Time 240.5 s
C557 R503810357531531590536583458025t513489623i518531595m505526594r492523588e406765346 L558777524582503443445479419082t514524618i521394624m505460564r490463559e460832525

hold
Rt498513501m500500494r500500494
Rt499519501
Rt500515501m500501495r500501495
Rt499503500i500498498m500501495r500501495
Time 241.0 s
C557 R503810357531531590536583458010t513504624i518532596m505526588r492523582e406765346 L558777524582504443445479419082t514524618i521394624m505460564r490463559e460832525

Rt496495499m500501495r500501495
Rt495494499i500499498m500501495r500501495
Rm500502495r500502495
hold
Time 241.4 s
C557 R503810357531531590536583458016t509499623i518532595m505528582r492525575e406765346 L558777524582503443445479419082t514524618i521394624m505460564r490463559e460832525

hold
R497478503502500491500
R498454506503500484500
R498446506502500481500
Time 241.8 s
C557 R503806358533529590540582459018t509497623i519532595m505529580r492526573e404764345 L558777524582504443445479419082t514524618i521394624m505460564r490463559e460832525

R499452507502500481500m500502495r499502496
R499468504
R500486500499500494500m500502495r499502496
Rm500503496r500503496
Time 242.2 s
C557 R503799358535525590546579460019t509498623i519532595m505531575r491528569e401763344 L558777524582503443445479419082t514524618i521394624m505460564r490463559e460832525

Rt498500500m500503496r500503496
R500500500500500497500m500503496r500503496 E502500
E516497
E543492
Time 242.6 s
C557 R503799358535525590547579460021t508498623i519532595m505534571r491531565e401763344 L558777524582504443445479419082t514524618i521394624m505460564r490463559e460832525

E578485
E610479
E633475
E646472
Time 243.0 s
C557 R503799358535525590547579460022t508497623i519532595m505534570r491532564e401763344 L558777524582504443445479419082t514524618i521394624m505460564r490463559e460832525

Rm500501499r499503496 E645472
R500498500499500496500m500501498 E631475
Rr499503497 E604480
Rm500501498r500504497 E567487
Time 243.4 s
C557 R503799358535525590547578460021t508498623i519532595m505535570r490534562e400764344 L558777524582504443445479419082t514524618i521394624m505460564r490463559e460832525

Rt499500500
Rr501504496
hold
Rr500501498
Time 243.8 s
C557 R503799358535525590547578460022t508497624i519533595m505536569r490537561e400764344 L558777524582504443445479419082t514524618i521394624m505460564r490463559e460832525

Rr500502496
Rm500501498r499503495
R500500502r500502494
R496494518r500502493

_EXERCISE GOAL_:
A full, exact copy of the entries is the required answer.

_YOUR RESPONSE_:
Time 240.5 s
C557 R503810357531531590536583458025t513489623i518531595m505526594r492523588e406765346 L558777524582503443445479419082t514524618i521394624m505460564r490463559e460832525

hold
Rt498513501m500500494r500500494
Rt499519501
Rt500515501m500501495r500501495
Rt499503500i500498498m500501495r500501495
Time 241.0 s
C557 R503810357531531590536583458010t513504624i518532596m505526588r492523582e406765346 L558777524582504443445479419082t514524618i521394624m505460564r490463559e460832525

Rt496495499m500501495r500501495
Rt495494499i500499498m500501495r500501495
Rm500502495r500502495
hold
Time 241.4 s
C557 R503810357531531590536583458016t509499623i518532595m505528582r492525575e406765346 L558777524582503443445479419082t514524618i521394624m505460564r490463559e460832525

hold
R497478503502500491500
R498454506503500484500
R498446506502500481500
Time 241.8 s
C557 R503806358533529590540582459018t509497623i519532595m505529580r492526573e404764345 L558777524582504443445479419082t514524618i521394624m505460564r490463559e460832525

R499452507502500481500m500502495r499502496
R499468504
R500486500499500494500m500502495r499502496
Rm500503496r500503496
Time 242.2 s
C557 R503799358535525590546579460019t509498623i519532595m505531575r491528569e401763344 L558777524582503443445479419082t514524618i521394624m505460564r490463559e460832525

Rt498500500m500503496r500503496
R500500500500500497500m500503496r500503496 E502500
E516497
E543492
Time 242.6 s
C557 R503799358535525590547579460021t508498623i519532595m505534571r491531565e401763344 L558777524582504443445479419082t514524618i521394624m505460564r490463559e460832525

E578485
E610479
E633475
E646472
Time 243.0 s
C557 R503799358535525590547579460022t508497623i519532595m505534570r491532564e401763344 L558777524582504443445479419082t514524618i521394624m505460564r490463559e460832525

Rm500501499r499503496 E645472
R500498500499500496500m500501498 E631475
Rr499503497 E604480
Rm500501498r500504497 E567487
Time 243.4 s
C557 R503799358535525590547578460021t508498623i519532595m505535570r490534562e400764344 L558777524582504443445479419082t514524618i521394624m505460564r490463559e460832525

Rt499500500
Rr501504496
hold
Rr500501498
Time 243.8 s
C557 R503799358535525590547578460022t508497624i519533595m505536569r490537561e400764344 L558777524582504443445479419082t514524618i521394624m505460564r490463559e460832525

Rr500502496
Rm500501498r499503495
R500500502r500502494
R496494518r500502493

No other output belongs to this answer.